И вот эту книжечку в коричневом переплете перелистывают тонкие пальцы с аккуратными красивыми ногтями, и после каждой страницы прозрачные глаза на мгновение вскидываются и с усмешкой оглядывают Григория.

— Н-да! «Вот моя голова! Более свободной никогда не рубила тирания». Придет время — отрубит!.. Гм, гм!.. — «Где ж смена? Кровь течет, слабеет тело; один упал, другие подходи!» Что ж, подходи, подходи, в Бутырках места вам всем хватит! «Но я не побежден: оружье цело; лишь сердце порвалось в моей груди». Поди-ка, от страха? А, герой? Сколько тебе лет, пащенок?! — вдруг крикнул жандарм, и лицо его исказилось яростью. — Ну?!

Григорий молчал.

Жандарм встал, подошел.

— Сколько тебе лет, поклонник Гейне и Гюго?

— Ну, шестнадцать.

— Прошу без «ну»! Вполне созрел для должного отеческого внушения, которое сегодня и получишь… Сейчас тебя отведут в часть, там ты, надеюсь, перестанешь фанабериться, молокосос!

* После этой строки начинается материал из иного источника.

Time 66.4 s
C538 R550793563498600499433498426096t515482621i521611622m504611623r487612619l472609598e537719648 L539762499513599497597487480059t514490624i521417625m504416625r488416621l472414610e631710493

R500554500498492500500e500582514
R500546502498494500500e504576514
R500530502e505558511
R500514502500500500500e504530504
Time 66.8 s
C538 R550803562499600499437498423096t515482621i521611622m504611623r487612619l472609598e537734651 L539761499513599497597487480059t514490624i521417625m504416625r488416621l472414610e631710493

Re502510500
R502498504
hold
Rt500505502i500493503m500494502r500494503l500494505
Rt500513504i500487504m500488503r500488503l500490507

— Так что не обнаружено! — доложил офицеру один из городовых.

— Ну, ясно, приготовились, — снова усмехнулся жандарм. — Ну что ж, господа комитетчики, прошу собираться. Ханников, этого молокососа отвезешь в часть, покажешь там его свободолюбивые записочки — держи! Может, заинтересуют кого. А этих двоих я заберу с собой, с ними предстоит обстоятельный разговор.

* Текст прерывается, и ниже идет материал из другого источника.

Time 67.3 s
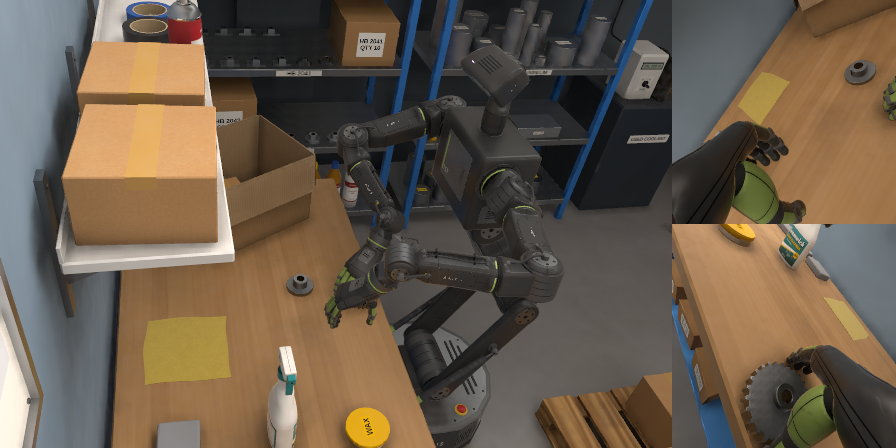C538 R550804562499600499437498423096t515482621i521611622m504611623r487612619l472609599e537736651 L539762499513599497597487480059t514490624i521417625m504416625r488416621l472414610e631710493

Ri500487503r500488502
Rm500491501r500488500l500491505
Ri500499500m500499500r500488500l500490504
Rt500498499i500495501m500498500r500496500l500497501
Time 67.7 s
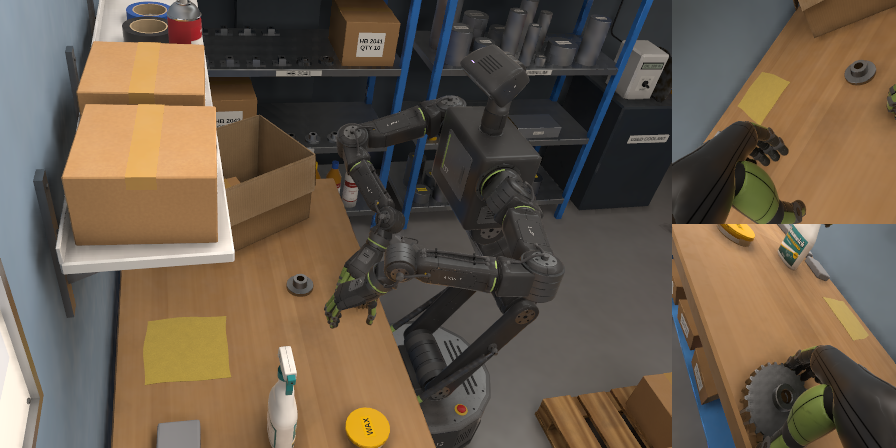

Положив плачущего Степашку в кроватку, Агаша помогла мужу надеть пиджак, а он посмеивался и ласково касался ладонью ее волос:

— Ты не шибко горюй… Скоро вернусь…

И на этот раз для Григория все обошлось благополучно: в части его продержали часа три, а потом выгнали. Все помещение части было набито арестованными взрослыми, и возиться с малолетними было попросту некогда.

Из разговоров, которые Григорий услышал, сидя в дежурной, он понял, что полиции и жандармам стало известно о приезде в Москву Ленина и все поставлено на ноги, чтобы выследить его и схватить. Так вот, значит, о ком говорили Глеб Иванович и Василий! Конечно, о нем!